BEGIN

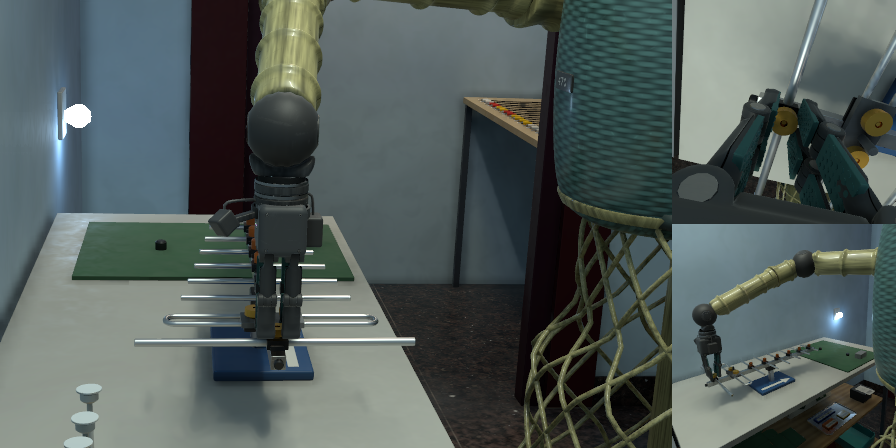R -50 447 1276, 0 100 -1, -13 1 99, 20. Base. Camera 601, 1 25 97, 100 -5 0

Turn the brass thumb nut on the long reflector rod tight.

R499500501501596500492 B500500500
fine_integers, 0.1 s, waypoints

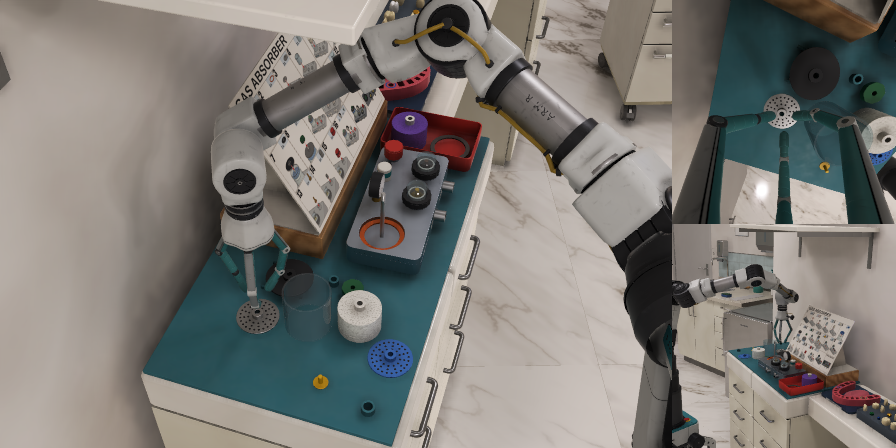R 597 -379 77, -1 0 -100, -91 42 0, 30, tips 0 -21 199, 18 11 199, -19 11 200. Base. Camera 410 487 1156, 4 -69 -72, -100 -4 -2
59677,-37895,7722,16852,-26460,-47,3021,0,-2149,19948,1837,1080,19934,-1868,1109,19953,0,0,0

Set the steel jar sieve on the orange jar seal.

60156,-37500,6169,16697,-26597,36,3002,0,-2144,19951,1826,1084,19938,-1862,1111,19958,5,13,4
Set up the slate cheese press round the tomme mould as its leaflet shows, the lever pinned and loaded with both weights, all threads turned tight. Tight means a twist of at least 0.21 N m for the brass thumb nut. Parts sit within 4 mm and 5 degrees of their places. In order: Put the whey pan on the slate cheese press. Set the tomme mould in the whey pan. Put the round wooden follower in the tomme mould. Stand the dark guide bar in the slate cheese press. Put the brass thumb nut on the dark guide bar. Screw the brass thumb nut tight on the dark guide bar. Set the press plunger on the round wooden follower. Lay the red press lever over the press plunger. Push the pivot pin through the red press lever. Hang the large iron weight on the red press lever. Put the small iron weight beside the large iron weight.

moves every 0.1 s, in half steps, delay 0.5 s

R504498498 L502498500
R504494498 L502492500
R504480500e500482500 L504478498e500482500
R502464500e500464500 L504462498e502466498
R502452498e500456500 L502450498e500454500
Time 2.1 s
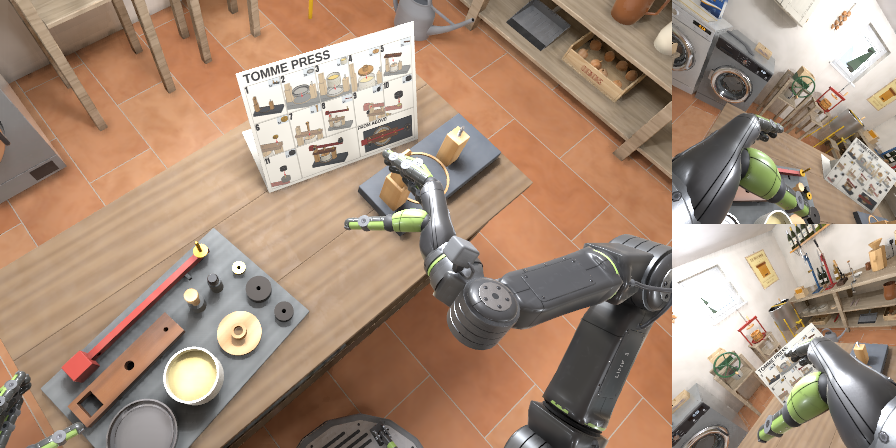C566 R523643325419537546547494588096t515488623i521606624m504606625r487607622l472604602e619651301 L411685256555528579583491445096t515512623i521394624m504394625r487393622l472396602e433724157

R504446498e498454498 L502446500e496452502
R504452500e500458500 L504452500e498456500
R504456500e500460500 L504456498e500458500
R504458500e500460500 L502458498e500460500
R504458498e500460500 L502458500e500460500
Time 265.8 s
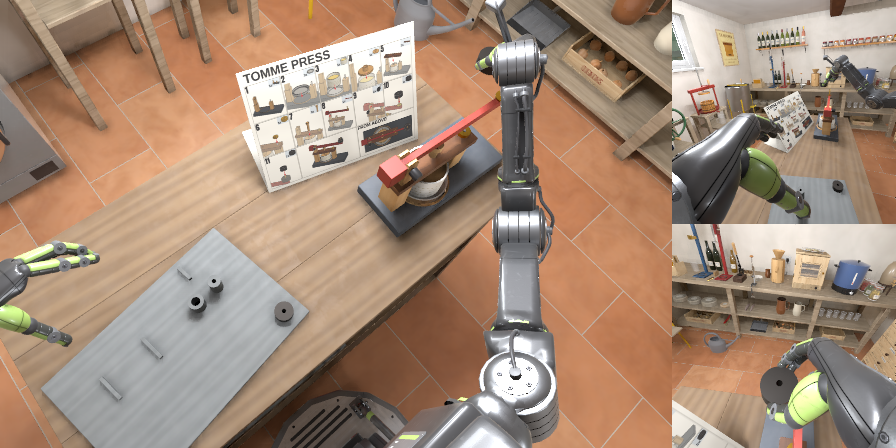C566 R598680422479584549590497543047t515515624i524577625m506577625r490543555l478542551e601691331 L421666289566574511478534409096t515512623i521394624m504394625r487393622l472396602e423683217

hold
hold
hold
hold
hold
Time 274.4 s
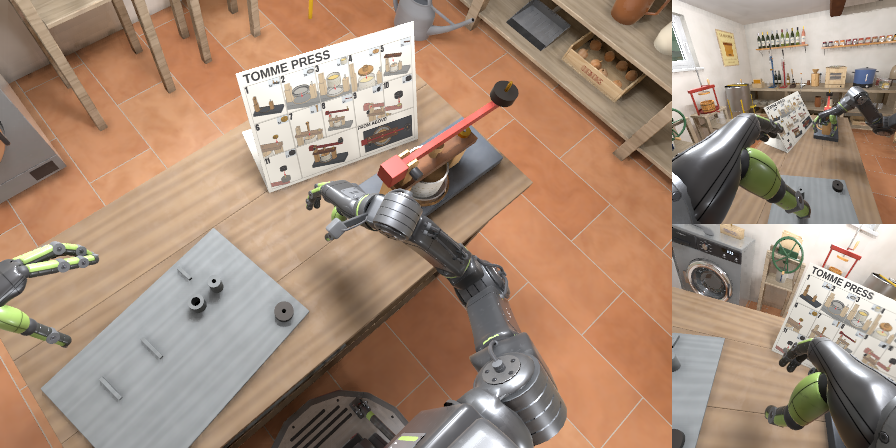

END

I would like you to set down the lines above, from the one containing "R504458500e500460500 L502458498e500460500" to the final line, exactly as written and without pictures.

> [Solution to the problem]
R504458500e500460500 L502458498e500460500
R504458498e500460500 L502458500e500460500
Time 265.8 s
C566 R598680422479584549590497543047t515515624i524577625m506577625r490543555l478542551e601691331 L421666289566574511478534409096t515512623i521394624m504394625r487393622l472396602e423683217

hold
hold
hold
hold
hold
Time 274.4 s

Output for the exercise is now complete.